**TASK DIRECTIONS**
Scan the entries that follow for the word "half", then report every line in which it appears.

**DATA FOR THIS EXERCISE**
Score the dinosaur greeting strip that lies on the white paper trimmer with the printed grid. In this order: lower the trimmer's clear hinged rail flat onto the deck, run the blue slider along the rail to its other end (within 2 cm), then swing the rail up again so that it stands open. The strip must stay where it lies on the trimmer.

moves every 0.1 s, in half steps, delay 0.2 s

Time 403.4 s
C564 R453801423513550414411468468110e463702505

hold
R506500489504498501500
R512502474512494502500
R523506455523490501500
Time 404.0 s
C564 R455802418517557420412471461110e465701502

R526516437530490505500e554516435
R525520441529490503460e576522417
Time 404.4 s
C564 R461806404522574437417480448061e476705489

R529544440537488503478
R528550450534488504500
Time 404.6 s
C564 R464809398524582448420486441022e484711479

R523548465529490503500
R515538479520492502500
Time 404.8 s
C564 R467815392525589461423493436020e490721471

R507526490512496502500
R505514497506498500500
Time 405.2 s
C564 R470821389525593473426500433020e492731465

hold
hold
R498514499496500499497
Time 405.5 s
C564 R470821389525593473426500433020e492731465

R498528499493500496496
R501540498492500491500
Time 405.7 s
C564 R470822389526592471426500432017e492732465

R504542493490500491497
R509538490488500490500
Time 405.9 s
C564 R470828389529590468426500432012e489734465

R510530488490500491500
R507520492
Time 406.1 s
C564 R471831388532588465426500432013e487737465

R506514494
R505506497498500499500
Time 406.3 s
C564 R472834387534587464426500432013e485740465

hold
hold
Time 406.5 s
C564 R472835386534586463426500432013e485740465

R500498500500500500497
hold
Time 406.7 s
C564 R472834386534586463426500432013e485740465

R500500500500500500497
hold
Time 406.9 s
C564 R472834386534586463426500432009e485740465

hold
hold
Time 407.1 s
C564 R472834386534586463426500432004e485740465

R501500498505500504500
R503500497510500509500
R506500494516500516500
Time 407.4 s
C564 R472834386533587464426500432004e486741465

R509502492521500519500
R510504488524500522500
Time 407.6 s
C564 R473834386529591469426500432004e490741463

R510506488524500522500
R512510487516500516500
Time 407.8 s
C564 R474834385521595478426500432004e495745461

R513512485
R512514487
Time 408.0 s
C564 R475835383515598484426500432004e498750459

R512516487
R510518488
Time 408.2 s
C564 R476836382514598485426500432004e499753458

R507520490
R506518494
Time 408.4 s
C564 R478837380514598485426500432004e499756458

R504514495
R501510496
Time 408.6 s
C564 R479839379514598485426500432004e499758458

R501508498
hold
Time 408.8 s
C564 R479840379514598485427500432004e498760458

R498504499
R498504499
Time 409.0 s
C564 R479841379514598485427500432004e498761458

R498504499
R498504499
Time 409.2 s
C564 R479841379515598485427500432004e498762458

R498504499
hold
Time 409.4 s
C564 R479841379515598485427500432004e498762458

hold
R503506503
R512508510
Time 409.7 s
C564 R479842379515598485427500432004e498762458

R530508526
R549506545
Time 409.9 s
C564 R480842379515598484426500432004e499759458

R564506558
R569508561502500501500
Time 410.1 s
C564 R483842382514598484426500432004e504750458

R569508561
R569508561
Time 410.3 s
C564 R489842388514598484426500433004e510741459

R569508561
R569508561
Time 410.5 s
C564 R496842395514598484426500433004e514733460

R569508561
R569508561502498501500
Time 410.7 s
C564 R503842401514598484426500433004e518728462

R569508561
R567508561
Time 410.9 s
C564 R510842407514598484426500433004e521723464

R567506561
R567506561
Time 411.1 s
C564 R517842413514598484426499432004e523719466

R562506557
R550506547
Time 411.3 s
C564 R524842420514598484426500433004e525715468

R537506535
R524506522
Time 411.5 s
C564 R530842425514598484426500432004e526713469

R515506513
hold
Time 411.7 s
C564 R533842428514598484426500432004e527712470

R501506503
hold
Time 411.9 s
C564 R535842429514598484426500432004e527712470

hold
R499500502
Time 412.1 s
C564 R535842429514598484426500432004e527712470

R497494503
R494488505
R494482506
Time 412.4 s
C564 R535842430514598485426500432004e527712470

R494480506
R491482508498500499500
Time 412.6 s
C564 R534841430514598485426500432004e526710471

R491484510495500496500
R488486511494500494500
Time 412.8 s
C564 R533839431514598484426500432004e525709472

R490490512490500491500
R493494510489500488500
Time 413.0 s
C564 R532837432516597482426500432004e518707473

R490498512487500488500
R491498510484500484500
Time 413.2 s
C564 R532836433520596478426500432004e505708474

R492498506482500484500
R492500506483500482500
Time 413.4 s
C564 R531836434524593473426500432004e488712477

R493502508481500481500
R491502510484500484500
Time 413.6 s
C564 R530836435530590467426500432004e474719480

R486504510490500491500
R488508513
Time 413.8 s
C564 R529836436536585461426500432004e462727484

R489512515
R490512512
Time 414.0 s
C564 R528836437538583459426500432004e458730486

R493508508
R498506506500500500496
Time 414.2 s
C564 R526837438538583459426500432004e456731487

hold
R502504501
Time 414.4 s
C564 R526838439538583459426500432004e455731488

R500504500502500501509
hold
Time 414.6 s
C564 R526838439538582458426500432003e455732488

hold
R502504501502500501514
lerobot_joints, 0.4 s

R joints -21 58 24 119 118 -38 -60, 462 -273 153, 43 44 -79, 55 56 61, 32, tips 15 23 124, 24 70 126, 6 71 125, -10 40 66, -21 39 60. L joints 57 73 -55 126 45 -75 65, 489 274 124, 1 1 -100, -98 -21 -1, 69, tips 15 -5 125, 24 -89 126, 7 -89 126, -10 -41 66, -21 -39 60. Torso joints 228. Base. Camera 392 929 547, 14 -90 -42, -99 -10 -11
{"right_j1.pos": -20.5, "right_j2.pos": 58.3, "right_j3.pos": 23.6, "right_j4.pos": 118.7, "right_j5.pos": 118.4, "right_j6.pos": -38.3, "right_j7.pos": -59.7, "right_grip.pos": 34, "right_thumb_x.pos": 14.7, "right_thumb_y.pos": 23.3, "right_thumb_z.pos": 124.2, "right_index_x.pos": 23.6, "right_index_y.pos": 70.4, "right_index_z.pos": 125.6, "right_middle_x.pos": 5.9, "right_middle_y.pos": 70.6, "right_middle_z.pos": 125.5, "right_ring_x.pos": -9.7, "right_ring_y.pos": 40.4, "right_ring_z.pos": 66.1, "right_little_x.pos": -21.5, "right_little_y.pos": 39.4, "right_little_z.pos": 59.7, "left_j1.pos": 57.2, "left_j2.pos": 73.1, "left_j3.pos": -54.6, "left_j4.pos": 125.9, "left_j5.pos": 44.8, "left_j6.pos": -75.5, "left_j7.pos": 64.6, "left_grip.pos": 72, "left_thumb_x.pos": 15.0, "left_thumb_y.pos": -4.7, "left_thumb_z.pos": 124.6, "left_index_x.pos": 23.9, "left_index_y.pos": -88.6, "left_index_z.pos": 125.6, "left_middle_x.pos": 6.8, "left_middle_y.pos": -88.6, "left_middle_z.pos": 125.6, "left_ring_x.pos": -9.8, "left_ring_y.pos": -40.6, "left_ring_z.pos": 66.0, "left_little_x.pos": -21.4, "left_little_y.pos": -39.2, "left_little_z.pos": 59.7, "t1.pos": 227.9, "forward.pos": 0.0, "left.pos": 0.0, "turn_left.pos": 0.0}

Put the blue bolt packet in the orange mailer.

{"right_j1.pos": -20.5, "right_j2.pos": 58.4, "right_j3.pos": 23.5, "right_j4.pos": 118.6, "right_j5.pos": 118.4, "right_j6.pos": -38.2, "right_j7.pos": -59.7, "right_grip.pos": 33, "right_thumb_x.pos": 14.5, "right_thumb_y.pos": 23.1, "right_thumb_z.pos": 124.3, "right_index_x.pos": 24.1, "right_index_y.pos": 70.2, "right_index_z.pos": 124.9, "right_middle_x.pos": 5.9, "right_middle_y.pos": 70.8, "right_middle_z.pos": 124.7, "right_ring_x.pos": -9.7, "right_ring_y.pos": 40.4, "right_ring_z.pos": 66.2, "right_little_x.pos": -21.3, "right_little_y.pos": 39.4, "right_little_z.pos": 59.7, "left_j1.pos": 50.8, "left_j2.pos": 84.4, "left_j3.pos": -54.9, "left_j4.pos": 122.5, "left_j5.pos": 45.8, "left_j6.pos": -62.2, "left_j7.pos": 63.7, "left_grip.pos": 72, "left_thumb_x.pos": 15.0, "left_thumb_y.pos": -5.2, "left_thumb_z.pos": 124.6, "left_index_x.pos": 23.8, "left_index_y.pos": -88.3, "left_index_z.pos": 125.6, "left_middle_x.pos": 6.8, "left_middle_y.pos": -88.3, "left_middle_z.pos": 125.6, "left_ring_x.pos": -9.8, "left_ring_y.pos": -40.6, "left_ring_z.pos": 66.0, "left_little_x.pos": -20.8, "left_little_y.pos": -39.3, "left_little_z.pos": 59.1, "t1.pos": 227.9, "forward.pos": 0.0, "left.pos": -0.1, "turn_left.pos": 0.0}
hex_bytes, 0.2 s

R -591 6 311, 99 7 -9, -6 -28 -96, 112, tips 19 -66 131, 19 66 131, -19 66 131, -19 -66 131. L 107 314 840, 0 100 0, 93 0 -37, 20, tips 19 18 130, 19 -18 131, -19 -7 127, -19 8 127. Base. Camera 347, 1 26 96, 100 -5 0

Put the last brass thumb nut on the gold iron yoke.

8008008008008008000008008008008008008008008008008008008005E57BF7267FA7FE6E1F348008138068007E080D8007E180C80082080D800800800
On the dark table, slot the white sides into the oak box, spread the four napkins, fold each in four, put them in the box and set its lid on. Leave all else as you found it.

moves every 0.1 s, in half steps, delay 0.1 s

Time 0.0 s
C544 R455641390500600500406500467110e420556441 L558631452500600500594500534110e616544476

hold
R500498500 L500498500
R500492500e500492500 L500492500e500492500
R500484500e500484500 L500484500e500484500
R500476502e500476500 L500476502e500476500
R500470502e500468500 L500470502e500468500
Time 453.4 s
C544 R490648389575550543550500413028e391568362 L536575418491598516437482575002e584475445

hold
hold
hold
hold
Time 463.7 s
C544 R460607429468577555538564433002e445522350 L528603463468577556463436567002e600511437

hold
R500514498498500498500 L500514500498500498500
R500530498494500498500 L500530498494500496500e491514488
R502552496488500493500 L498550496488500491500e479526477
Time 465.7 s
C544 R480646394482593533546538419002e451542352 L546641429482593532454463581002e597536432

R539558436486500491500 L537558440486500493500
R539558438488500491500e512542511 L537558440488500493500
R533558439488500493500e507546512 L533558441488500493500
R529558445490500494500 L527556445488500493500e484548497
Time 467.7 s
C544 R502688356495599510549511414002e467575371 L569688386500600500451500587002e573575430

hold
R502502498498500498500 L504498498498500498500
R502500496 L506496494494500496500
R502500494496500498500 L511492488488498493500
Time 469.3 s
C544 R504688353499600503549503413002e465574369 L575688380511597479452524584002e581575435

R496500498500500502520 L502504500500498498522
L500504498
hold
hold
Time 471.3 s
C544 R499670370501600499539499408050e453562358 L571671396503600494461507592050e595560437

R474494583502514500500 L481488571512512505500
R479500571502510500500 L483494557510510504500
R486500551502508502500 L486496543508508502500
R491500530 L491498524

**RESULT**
moves every 0.1 s, in half steps, delay 0.2 s
moves every 0.1 s, in half steps, delay 0.1 s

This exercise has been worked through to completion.